2- Les sociétés coloniales, des sociétés de la différence, de l’inégalité et
du contact
Selon Jacques Frémeaux, les sociétés coloniales ont 3 caractéristiques
principales :
- elles sont marquées par la différence : Jacques Frémeaux fait ici référence au concept de société plurale : « des
sociétés dans lesquelles coexistent des groupes qui obéissent à une
même autorité, mais ne se mélangent pas, chacun gardant ses
traditions, ses lois, ses moeurs, voire sa religion ».
Sauf exception, et en dépit des discours prétendant le contraire, l’objectif
premier de l’administration coloniale n’est pas de gommer ces
différences, qui restent une donnée structurelle des sociétés coloniales de
leur naissance à leur disparition.
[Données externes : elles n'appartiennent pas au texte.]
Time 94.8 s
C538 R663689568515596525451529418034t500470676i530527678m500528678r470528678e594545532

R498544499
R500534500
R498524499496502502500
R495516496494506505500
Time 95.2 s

Par ailleurs, les populations colonisées sont
loin de montrer un désir unanime d’abandonner leur culture pour adopter des
modes de vie et de pensée importés suite à la conquête.
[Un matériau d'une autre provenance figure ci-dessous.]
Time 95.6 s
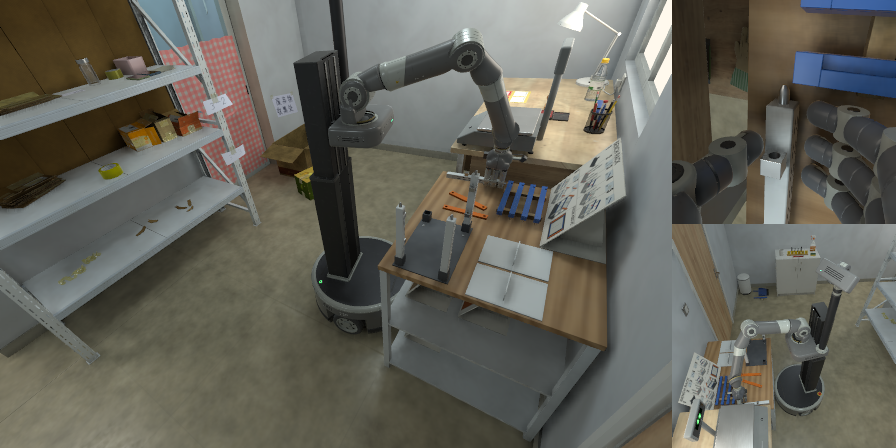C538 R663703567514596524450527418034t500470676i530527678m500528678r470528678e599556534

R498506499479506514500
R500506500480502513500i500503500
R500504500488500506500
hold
Cette différence repose sur un système binaire qui distingue les « agents de
la puissance colonisatrice » et les populations autochtones ou indigènes.
Toutefois, face à ces deux populations qui se font face, un 3e groupe vient
brouiller cette lecture simpliste : les métis et les minorités.
Outre des différences de nature culturelle, la situation coloniale ajoute une
différence qui découle directement du fait que toutes les colonies sont plus
ou moins constituées à partir d’un usage de la force : le colonisateur est
le peuple vainqueur alors que le colonisé est associé au peuple vaincu.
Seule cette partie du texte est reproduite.